Hangimiz öteki bir acı uğruna yararız aklımızı iki eşit parçaya?
Belleği doldurulmuş mutsuzlukların,
Daha suskun kalırsam öldü sanacak beni karşılaştıklarım..
Salgın düşlerim var artık,
Bulaşıcı hayallerim,ulaşma zorluğu çekebilirim gözlerini koyma berine,bazı anlar hayaliyim..
Yalnızlığı veba bildiğimdendir kırılan bileklerim,
Vebaldir boynuma sana çok yalan kelime öğretebilirim..
Kursağı kanıyor sesimin yutkunmalarda nutku tutulmuş keşkeler geçerken içinden iliklerimin,
Kekelerim,
Lekelerini falakalara yatırırım uykusunu kaçırıp uyuklamalarının,
Nafakalarla kandırırım kimsesizliğimi,
Dar gelir kalbime bu darplarla öldürülmek..
Açık havada unut beni sevgilim,
Beynine oksijeni kokumdan ayırıp çekmelisin,Varlığıma emilerek..
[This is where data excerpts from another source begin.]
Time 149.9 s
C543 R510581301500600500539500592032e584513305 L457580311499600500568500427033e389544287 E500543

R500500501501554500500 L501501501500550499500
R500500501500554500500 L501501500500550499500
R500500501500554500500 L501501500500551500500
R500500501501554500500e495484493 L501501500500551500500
Kimse yanıma yaklaşamıyor yokluğun kokuyorum,
Ölüsü bir ölü süsü,
Ve kimsenin dili seninki kadar acıtmıyor kulaklarımı,her ses ömür törpüsü..
Adını bu kadar bağışlamışken alfabeye,
Titretme sesini dilinle,
Terletme aklındaki sapağa köşe başı eklemiş kavşak dönüşlerimizi geçerken bir sonra ki kaygılarla kaldırımlara..
Durmak kelimesinden ileri gider bir Adamdı susan,
Bir gece bekçisidir uyku,
Bir gecenin bekleyişidir uykusu öğlenden alınmış tüzük eksiği yastıklarda..
Ağzım yırtılırken susmalarda,
Samanlıkta iğne arıyor,uz..
Kimi ara bulacak bu kan davasına dönmüş sevdaya?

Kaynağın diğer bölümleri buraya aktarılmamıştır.